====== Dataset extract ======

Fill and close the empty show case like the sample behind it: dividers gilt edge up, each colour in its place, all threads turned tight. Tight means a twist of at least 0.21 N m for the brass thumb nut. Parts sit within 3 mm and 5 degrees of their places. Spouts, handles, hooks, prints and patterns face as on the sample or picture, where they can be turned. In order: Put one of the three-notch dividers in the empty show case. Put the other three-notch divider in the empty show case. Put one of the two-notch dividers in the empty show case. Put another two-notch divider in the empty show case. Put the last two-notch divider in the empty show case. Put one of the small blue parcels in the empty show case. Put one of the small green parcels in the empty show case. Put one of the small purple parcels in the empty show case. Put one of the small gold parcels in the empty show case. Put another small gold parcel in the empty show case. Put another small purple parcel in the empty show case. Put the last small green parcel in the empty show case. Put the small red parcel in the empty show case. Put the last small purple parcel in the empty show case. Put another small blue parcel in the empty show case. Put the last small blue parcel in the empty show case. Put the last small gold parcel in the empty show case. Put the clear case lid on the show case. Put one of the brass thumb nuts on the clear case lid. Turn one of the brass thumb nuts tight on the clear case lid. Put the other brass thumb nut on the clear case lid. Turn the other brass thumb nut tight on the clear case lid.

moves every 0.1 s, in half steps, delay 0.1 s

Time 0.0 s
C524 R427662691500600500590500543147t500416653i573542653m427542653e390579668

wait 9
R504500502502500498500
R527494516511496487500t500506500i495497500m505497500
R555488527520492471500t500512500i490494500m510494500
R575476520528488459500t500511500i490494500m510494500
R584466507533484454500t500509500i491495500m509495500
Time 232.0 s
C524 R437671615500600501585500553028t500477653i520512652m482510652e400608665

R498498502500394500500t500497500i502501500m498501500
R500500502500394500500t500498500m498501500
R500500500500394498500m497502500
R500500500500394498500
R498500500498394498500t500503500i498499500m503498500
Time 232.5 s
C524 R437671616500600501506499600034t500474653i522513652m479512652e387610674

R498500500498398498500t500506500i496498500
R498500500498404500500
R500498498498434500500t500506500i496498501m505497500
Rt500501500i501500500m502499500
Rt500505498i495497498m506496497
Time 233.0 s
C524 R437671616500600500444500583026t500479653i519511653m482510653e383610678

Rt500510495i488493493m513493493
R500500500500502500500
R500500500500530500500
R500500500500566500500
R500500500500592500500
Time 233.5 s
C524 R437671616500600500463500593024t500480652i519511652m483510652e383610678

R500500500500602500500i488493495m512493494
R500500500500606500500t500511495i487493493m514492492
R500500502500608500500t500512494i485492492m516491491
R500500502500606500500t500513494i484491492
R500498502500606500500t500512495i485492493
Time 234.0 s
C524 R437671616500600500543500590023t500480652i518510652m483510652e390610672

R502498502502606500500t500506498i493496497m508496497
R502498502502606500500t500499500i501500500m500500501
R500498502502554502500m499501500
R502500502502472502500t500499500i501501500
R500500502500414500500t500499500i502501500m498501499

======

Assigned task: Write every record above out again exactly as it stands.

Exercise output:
Fill and close the empty show case like the sample behind it: dividers gilt edge up, each colour in its place, all threads turned tight. Tight means a twist of at least 0.21 N m for the brass thumb nut. Parts sit within 3 mm and 5 degrees of their places. Spouts, handles, hooks, prints and patterns face as on the sample or picture, where they can be turned. In order: Put one of the three-notch dividers in the empty show case. Put the other three-notch divider in the empty show case. Put one of the two-notch dividers in the empty show case. Put another two-notch divider in the empty show case. Put the last two-notch divider in the empty show case. Put one of the small blue parcels in the empty show case. Put one of the small green parcels in the empty show case. Put one of the small purple parcels in the empty show case. Put one of the small gold parcels in the empty show case. Put another small gold parcel in the empty show case. Put another small purple parcel in the empty show case. Put the last small green parcel in the empty show case. Put the small red parcel in the empty show case. Put the last small purple parcel in the empty show case. Put another small blue parcel in the empty show case. Put the last small blue parcel in the empty show case. Put the last small gold parcel in the empty show case. Put the clear case lid on the show case. Put one of the brass thumb nuts on the clear case lid. Turn one of the brass thumb nuts tight on the clear case lid. Put the other brass thumb nut on the clear case lid. Turn the other brass thumb nut tight on the clear case lid.

moves every 0.1 s, in half steps, delay 0.1 s

Time 0.0 s
C524 R427662691500600500590500543147t500416653i573542653m427542653e390579668

wait 9
R504500502502500498500
R527494516511496487500t500506500i495497500m505497500
R555488527520492471500t500512500i490494500m510494500
R575476520528488459500t500511500i490494500m510494500
R584466507533484454500t500509500i491495500m509495500
Time 232.0 s
C524 R437671615500600501585500553028t500477653i520512652m482510652e400608665

R498498502500394500500t500497500i502501500m498501500
R500500502500394500500t500498500m498501500
R500500500500394498500m497502500
R500500500500394498500
R498500500498394498500t500503500i498499500m503498500
Time 232.5 s
C524 R437671616500600501506499600034t500474653i522513652m479512652e387610674

R498500500498398498500t500506500i496498500
R498500500498404500500
R500498498498434500500t500506500i496498501m505497500
Rt500501500i501500500m502499500
Rt500505498i495497498m506496497
Time 233.0 s
C524 R437671616500600500444500583026t500479653i519511653m482510653e383610678

Rt500510495i488493493m513493493
R500500500500502500500
R500500500500530500500
R500500500500566500500
R500500500500592500500
Time 233.5 s
C524 R437671616500600500463500593024t500480652i519511652m483510652e383610678

R500500500500602500500i488493495m512493494
R500500500500606500500t500511495i487493493m514492492
R500500502500608500500t500512494i485492492m516491491
R500500502500606500500t500513494i484491492
R500498502500606500500t500512495i485492493
Time 234.0 s
C524 R437671616500600500543500590023t500480652i518510652m483510652e390610672

R502498502502606500500t500506498i493496497m508496497
R502498502502606500500t500499500i501500500m500500501
R500498502502554502500m499501500
R502500502502472502500t500499500i501501500
R500500502500414500500t500499500i502501500m498501499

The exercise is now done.